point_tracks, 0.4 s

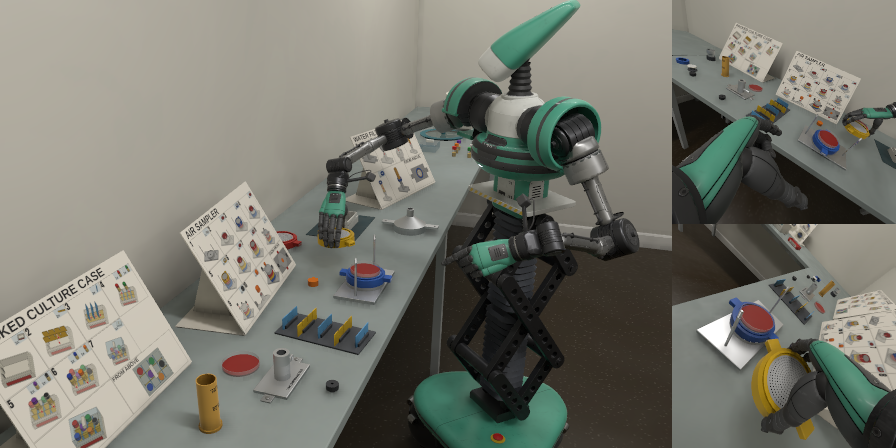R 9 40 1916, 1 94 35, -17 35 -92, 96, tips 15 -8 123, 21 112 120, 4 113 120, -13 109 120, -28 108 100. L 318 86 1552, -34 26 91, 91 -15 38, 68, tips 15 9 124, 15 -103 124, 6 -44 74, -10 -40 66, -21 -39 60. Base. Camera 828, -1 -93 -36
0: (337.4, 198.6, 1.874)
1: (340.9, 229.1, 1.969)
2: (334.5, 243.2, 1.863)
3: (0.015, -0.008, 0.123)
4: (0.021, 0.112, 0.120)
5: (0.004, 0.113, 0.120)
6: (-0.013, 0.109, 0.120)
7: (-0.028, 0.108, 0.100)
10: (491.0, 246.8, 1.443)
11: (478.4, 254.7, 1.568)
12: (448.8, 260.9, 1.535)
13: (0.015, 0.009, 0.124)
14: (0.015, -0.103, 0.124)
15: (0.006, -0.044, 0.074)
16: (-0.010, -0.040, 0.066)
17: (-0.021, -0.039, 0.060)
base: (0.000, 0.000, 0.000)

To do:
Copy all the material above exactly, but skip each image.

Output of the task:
point_tracks, 0.4 s

R 9 40 1916, 1 94 35, -17 35 -92, 96, tips 15 -8 123, 21 112 120, 4 113 120, -13 109 120, -28 108 100. L 318 86 1552, -34 26 91, 91 -15 38, 68, tips 15 9 124, 15 -103 124, 6 -44 74, -10 -40 66, -21 -39 60. Base. Camera 828, -1 -93 -36
0: (337.4, 198.6, 1.874)
1: (340.9, 229.1, 1.969)
2: (334.5, 243.2, 1.863)
3: (0.015, -0.008, 0.123)
4: (0.021, 0.112, 0.120)
5: (0.004, 0.113, 0.120)
6: (-0.013, 0.109, 0.120)
7: (-0.028, 0.108, 0.100)
10: (491.0, 246.8, 1.443)
11: (478.4, 254.7, 1.568)
12: (448.8, 260.9, 1.535)
13: (0.015, 0.009, 0.124)
14: (0.015, -0.103, 0.124)
15: (0.006, -0.044, 0.074)
16: (-0.010, -0.040, 0.066)
17: (-0.021, -0.039, 0.060)
base: (0.000, 0.000, 0.000)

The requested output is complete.